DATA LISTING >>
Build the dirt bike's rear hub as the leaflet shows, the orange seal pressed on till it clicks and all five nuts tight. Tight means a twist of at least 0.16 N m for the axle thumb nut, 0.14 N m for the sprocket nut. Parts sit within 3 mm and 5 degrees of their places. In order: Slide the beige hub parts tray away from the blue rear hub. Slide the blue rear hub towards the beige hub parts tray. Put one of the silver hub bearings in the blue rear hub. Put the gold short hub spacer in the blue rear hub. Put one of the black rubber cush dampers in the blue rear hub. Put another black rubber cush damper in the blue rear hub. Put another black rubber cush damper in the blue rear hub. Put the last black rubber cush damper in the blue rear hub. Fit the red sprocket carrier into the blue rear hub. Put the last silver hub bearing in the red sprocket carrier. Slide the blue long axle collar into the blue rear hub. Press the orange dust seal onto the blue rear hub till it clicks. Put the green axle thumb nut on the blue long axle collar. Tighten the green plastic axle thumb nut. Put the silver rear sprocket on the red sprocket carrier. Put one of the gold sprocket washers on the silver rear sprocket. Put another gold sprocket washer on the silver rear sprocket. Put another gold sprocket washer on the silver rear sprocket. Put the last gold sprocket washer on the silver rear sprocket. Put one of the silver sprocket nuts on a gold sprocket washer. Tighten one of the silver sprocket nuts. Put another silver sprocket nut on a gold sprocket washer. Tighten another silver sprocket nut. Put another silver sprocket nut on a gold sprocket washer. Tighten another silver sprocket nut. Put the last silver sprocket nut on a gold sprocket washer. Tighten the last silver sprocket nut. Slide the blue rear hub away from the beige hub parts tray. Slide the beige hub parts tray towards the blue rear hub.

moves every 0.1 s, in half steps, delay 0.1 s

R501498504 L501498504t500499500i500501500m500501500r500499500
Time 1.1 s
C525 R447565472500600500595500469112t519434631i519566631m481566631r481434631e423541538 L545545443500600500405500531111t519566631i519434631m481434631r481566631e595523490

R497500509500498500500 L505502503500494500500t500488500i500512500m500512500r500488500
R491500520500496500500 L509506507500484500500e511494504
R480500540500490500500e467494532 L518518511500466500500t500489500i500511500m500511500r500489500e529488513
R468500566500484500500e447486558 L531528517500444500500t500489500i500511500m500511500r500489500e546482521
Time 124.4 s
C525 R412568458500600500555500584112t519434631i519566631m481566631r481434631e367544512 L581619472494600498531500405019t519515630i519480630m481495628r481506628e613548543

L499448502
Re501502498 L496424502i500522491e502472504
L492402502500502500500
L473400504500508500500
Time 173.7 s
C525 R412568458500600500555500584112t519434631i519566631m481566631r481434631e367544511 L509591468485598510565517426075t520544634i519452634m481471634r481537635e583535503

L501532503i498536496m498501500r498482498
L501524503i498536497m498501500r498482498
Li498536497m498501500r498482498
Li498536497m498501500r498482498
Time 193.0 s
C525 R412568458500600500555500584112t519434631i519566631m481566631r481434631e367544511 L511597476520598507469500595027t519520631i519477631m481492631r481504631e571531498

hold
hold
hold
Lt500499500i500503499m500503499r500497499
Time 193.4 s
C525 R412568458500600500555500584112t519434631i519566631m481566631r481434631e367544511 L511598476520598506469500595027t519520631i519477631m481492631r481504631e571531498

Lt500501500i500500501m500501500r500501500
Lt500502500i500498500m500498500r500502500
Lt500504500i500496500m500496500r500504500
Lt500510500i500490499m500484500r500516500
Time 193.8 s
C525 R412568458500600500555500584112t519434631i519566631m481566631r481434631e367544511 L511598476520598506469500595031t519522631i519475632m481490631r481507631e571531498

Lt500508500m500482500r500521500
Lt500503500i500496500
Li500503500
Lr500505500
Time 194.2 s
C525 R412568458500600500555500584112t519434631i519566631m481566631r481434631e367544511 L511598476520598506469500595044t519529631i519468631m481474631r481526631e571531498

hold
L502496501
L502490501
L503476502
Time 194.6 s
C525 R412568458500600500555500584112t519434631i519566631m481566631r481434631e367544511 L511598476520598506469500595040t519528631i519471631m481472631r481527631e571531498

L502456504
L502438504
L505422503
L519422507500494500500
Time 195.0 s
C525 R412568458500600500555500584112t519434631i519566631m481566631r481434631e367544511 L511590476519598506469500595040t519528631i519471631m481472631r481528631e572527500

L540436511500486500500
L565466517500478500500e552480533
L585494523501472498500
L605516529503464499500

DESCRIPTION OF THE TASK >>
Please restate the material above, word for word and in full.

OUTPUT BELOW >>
Build the dirt bike's rear hub as the leaflet shows, the orange seal pressed on till it clicks and all five nuts tight. Tight means a twist of at least 0.16 N m for the axle thumb nut, 0.14 N m for the sprocket nut. Parts sit within 3 mm and 5 degrees of their places. In order: Slide the beige hub parts tray away from the blue rear hub. Slide the blue rear hub towards the beige hub parts tray. Put one of the silver hub bearings in the blue rear hub. Put the gold short hub spacer in the blue rear hub. Put one of the black rubber cush dampers in the blue rear hub. Put another black rubber cush damper in the blue rear hub. Put another black rubber cush damper in the blue rear hub. Put the last black rubber cush damper in the blue rear hub. Fit the red sprocket carrier into the blue rear hub. Put the last silver hub bearing in the red sprocket carrier. Slide the blue long axle collar into the blue rear hub. Press the orange dust seal onto the blue rear hub till it clicks. Put the green axle thumb nut on the blue long axle collar. Tighten the green plastic axle thumb nut. Put the silver rear sprocket on the red sprocket carrier. Put one of the gold sprocket washers on the silver rear sprocket. Put another gold sprocket washer on the silver rear sprocket. Put another gold sprocket washer on the silver rear sprocket. Put the last gold sprocket washer on the silver rear sprocket. Put one of the silver sprocket nuts on a gold sprocket washer. Tighten one of the silver sprocket nuts. Put another silver sprocket nut on a gold sprocket washer. Tighten another silver sprocket nut. Put another silver sprocket nut on a gold sprocket washer. Tighten another silver sprocket nut. Put the last silver sprocket nut on a gold sprocket washer. Tighten the last silver sprocket nut. Slide the blue rear hub away from the beige hub parts tray. Slide the beige hub parts tray towards the blue rear hub.

moves every 0.1 s, in half steps, delay 0.1 s

R501498504 L501498504t500499500i500501500m500501500r500499500
Time 1.1 s
C525 R447565472500600500595500469112t519434631i519566631m481566631r481434631e423541538 L545545443500600500405500531111t519566631i519434631m481434631r481566631e595523490

R497500509500498500500 L505502503500494500500t500488500i500512500m500512500r500488500
R491500520500496500500 L509506507500484500500e511494504
R480500540500490500500e467494532 L518518511500466500500t500489500i500511500m500511500r500489500e529488513
R468500566500484500500e447486558 L531528517500444500500t500489500i500511500m500511500r500489500e546482521
Time 124.4 s
C525 R412568458500600500555500584112t519434631i519566631m481566631r481434631e367544512 L581619472494600498531500405019t519515630i519480630m481495628r481506628e613548543

L499448502
Re501502498 L496424502i500522491e502472504
L492402502500502500500
L473400504500508500500
Time 173.7 s
C525 R412568458500600500555500584112t519434631i519566631m481566631r481434631e367544511 L509591468485598510565517426075t520544634i519452634m481471634r481537635e583535503

L501532503i498536496m498501500r498482498
L501524503i498536497m498501500r498482498
Li498536497m498501500r498482498
Li498536497m498501500r498482498
Time 193.0 s
C525 R412568458500600500555500584112t519434631i519566631m481566631r481434631e367544511 L511597476520598507469500595027t519520631i519477631m481492631r481504631e571531498

hold
hold
hold
Lt500499500i500503499m500503499r500497499
Time 193.4 s
C525 R412568458500600500555500584112t519434631i519566631m481566631r481434631e367544511 L511598476520598506469500595027t519520631i519477631m481492631r481504631e571531498

Lt500501500i500500501m500501500r500501500
Lt500502500i500498500m500498500r500502500
Lt500504500i500496500m500496500r500504500
Lt500510500i500490499m500484500r500516500
Time 193.8 s
C525 R412568458500600500555500584112t519434631i519566631m481566631r481434631e367544511 L511598476520598506469500595031t519522631i519475632m481490631r481507631e571531498

Lt500508500m500482500r500521500
Lt500503500i500496500
Li500503500
Lr500505500
Time 194.2 s
C525 R412568458500600500555500584112t519434631i519566631m481566631r481434631e367544511 L511598476520598506469500595044t519529631i519468631m481474631r481526631e571531498

hold
L502496501
L502490501
L503476502
Time 194.6 s
C525 R412568458500600500555500584112t519434631i519566631m481566631r481434631e367544511 L511598476520598506469500595040t519528631i519471631m481472631r481527631e571531498

L502456504
L502438504
L505422503
L519422507500494500500
Time 195.0 s
C525 R412568458500600500555500584112t519434631i519566631m481566631r481434631e367544511 L511590476519598506469500595040t519528631i519471631m481472631r481528631e572527500

L540436511500486500500
L565466517500478500500e552480533
L585494523501472498500
L605516529503464499500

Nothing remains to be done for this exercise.